Abstract: In this talk, I will review some recent advances on deep generative models through the prism of Optimal Transport (OT). OT provides a way to define robust loss functions to perform high dimensional density fitting using generative models. This defines so called Minimum Kantorovitch Estimators (MKE) [1]. This approach is especially useful to recast several unsupervised deep learning methods in a unifying framework. Most notably, as shown respectively in [2,3] (and reviewed in [4]) Variational Autoencoders (VAE) and Generative Adversarial Networks (GAN) can be interpreted as (respectively primal and and dual) approximate MKE. This is a joint work with Aude Genevay and Marco Cuturi.

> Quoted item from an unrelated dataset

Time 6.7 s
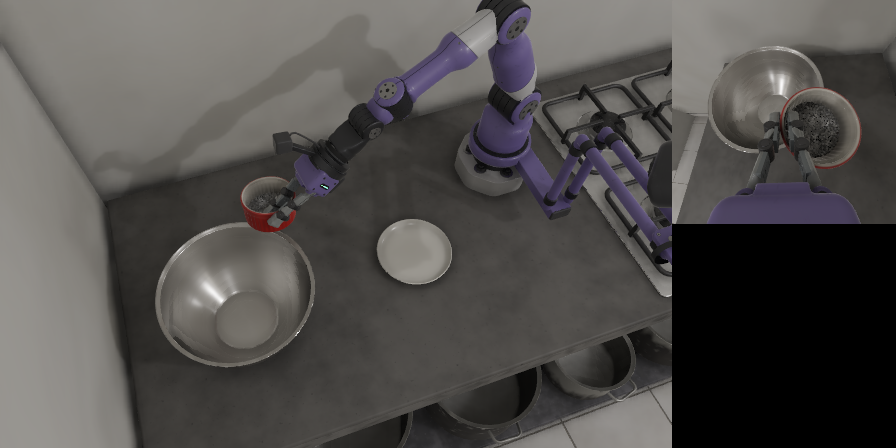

Abstract: Quantized random embeddings are an efficient dimensionality reduction technique which preserves the distances of low-complexity signals up to some controllable additive and multiplicative distortions. In this talk, we instead focus on verifying when this technique preserves the separability of two disjoint closed convex sets, i.e., in a quantized view of the "rare eclipse problem" introduced by Bandeira et al. in 2014. This separability would ensure exact classification of signals in such sets from the signatures output by this non-linear dimensionality reduction. We here present a result relating the embedding's dimension, its quantizer resolution and the sets' separation, as well as some numerically testable conditions to illustrate it. Experimental evidence is then provided in the special case of two ℓ2-balls, tracing the phase transition curves that ensure these sets' separability in the embedded domain. This is a joint work with Valerio Cambareri and Chunlei Xu.
Abstract: Compressive Sensing enables to reconstruct sparse signals from a limited number of linear measurements. Thanks to the restricted isometry property (RIP), some decoding algorithms, such as the iterative hard thresholding (IHT) algorithm, are theoretically guaranteed to find a best K-term approximation of an unknown signal. Whereas, in practice, due to the digitalisation, we often observe the nonlinear quantised measurements, taking a discrete value in a finite set for each measurement. Thus, the magnitude information of a signal is lost due to such a lossy quantisation. Similarly to the IHT algorithm, the quantised iterative hard thresholding (QIHT) algorithms is proposed to possibly tackle the quantised compressive sensing (QCS) problem. Now, the challenge is how to achieve a small reconstruction error by solving the QCS problem via the QIHT algorithm.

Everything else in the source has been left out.